2. Cleaver Harry (1998). “The Zapatistas effect: The internet and the rise of an Alternative Political Fabric”. Journal of International Affair Vol. 51 No.2

3. Curl LaBond (2000). “Is Internet Access helping or hindering Civil Society Organisation”. Website

4. David Ronfeldt and John Arquilla (1998). “Emergence and Influence of the Zapatista Social Netwar”. In John Holloway and Eloine Palaez (eds.) Zapatista reinvending revolution in Mexico Pluto Press, London

5. Ernest J. Wilson (1998). Globalisation, Information Technology and Conflict in the Second and third Worlds. Website

6. Esko Toyo (2000). “Background to Globalisation”. ASUU Educational Publication Series(2)

7. Harrol J. (1987).
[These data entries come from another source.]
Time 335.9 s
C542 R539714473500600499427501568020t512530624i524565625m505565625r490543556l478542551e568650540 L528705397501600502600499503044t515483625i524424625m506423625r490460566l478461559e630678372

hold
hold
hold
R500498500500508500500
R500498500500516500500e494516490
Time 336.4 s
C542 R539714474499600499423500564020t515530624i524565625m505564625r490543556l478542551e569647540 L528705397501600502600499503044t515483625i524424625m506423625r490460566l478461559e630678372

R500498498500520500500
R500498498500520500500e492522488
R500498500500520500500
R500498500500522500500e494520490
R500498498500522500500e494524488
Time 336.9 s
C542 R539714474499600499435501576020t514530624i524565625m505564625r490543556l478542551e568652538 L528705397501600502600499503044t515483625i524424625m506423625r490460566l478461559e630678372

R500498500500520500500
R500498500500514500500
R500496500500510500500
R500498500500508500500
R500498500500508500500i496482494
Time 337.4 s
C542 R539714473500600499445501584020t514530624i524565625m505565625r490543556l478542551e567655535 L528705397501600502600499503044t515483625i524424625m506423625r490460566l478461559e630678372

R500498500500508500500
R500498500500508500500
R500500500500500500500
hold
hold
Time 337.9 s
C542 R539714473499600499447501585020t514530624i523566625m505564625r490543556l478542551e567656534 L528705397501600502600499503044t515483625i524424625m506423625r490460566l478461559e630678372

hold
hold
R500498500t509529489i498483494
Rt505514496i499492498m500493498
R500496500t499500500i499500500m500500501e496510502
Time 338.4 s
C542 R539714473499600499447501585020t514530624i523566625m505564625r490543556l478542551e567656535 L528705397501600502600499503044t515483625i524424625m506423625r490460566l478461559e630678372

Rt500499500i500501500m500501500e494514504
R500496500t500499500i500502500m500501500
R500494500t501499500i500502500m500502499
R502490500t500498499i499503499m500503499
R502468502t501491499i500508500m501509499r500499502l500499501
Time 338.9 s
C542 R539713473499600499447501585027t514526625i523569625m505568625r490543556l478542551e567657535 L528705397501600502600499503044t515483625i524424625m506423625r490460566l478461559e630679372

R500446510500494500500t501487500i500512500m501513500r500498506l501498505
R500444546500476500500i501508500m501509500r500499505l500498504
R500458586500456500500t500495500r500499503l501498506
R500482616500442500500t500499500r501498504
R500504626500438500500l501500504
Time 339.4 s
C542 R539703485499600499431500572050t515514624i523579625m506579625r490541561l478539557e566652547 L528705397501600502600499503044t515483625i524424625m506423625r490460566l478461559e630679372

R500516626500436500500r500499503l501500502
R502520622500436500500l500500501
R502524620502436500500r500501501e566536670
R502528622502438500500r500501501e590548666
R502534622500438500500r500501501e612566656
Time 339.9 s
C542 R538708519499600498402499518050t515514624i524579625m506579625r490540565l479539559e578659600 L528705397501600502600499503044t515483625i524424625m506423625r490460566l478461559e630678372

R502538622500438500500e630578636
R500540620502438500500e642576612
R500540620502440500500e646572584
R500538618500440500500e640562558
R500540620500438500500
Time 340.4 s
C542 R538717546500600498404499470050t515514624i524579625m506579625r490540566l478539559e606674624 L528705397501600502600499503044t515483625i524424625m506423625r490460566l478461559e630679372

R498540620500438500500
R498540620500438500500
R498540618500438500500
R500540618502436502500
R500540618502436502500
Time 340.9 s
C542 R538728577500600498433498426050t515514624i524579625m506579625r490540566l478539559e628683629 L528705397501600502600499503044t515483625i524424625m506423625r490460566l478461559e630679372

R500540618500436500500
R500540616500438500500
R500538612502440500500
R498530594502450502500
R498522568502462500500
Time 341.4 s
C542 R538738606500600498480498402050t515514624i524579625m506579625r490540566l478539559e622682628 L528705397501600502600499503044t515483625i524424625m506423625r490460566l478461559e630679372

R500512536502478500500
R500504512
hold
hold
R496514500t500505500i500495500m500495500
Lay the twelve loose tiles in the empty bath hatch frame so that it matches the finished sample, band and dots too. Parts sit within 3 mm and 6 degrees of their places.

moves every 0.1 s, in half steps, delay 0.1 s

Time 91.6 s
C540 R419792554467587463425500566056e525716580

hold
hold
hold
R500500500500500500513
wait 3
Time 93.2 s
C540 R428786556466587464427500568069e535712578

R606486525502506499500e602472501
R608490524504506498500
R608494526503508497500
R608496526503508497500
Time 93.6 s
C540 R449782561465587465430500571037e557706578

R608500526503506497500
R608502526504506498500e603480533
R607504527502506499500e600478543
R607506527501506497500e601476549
Power, production and unprotected worker New York. Colombia University Press.

8. Petter Gibbon (1996). “Theoretical Reflections on Development, Democratisation, and Civil Society”. In Lars Rudeback and Olle Tornquist (eds.). Democratisation in the Third World. Concrete cases in comparative and theoretical perspectives. Uppsala University, Sweden

9. Savchenco P. (1987). What is Labour. Progress Publishers, Moscow

10. Yusif M.M. (2004). “How to use Internet to source reading materials”. A paper to guide students on how to use Internet facilities for reading and research.